Non è tutto. “Secondo testimoni oculari – continua il resoconto tuttora tuttora diffuso dal Palestinian Center for Human Rights – il corpo è stato colpito da circa 20 proiettili al collo, al petto e alle gambe”. E Palestinian Center for Human Rights continua chiedere che “i responsabili vengano portati in giudizio” e che “tutti i coloni israeliani vengano disarmati”.
Questo scagliare sentenze, soprattutto se corredate di falsità, non è cosa di poco conto: può facilmente innescare veri e propri incendi. Diffondere menzogne è come gettare fiammiferi accesi in polveriera. Ma forse Palestinian Center for Human Rights desidera proprio incendiare gli animi degli arabi di qui, e fomentare sentimenti di vendetta per un crimine che non c’è stato. La cosa triste è che Palestinian Center for Human Rights vanta estesi legami con accademici e gruppi per i diritti umani israeliani, e ha co-sponsorizzato la campagna per trascinare in giudizio per crimini di guerra ex generali israeliani come Shaul Mofaz, Moshe Ya’alon e Doron Almog.

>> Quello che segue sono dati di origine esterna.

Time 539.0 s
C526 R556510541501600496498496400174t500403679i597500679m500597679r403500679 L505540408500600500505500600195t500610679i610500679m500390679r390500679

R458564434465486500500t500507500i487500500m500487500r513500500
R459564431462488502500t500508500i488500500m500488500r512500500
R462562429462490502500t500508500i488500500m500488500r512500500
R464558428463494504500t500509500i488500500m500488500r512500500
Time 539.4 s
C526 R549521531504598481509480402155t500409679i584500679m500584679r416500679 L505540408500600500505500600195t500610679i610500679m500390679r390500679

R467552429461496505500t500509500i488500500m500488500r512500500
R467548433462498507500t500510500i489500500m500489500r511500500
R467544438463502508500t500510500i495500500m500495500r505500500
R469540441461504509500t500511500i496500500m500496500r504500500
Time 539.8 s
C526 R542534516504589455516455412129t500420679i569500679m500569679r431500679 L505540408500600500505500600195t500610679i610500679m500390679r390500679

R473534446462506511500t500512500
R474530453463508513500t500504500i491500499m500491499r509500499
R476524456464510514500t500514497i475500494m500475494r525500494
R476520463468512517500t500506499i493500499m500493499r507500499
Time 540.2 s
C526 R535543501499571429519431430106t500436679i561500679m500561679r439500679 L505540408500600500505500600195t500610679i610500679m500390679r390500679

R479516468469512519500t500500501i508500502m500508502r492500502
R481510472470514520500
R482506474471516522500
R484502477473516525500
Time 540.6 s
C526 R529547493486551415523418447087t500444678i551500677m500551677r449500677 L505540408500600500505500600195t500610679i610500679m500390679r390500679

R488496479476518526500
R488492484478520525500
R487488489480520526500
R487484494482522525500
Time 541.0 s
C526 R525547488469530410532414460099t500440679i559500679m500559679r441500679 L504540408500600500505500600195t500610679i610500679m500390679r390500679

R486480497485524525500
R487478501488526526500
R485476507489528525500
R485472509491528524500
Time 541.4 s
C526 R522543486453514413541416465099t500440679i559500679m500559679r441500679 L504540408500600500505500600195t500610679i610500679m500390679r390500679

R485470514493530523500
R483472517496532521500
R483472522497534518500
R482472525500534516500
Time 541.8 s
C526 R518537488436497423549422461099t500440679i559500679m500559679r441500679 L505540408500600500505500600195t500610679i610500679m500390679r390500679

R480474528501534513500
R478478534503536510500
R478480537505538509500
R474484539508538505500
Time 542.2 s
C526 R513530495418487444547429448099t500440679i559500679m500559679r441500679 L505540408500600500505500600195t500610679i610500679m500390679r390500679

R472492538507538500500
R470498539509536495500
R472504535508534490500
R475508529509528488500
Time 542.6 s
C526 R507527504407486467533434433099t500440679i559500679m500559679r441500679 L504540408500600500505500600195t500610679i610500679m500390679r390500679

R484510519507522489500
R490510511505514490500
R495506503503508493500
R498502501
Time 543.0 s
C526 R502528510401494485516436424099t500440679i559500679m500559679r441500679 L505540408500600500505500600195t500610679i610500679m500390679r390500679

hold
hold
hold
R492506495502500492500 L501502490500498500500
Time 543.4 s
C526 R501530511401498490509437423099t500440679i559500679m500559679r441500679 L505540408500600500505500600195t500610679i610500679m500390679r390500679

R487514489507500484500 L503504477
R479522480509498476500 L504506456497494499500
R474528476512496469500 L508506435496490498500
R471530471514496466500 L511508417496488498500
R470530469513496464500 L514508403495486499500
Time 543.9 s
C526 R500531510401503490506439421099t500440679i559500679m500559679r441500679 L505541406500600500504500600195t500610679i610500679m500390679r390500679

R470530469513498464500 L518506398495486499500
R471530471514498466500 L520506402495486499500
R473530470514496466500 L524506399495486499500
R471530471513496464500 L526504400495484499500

Ancora più sconsiderato è il ruolo di quegli israeliani che riecheggiano acriticamente le accuse fasulle. Quando la colpa viene indiscriminatamente addossata a tutti gli abitanti degli insediamenti, la maggioranza dei quali sono cittadini del tutto rispettosi della legge, quel che ne risulta è un esteso sentimento di alienazione e un crescente senso di isolamento. Questa alienazione dai propri stessi concittadini israeliani alimenta esattamente quelle frange estremiste che gli antagonisti politici dei coloni vorrebbero censurare. L’ultima cosa di cui la società israeliana ha bisogno è di maggiore polarizzazione, di maggiore estremismo incoraggiato da qualsivoglia elemento e per qualsivoglia ragione. Ciò di cui abbiamo più bisogno è sangue freddo e moderazione, anche al prezzo di rimetterci qualche guadagno politico immediato.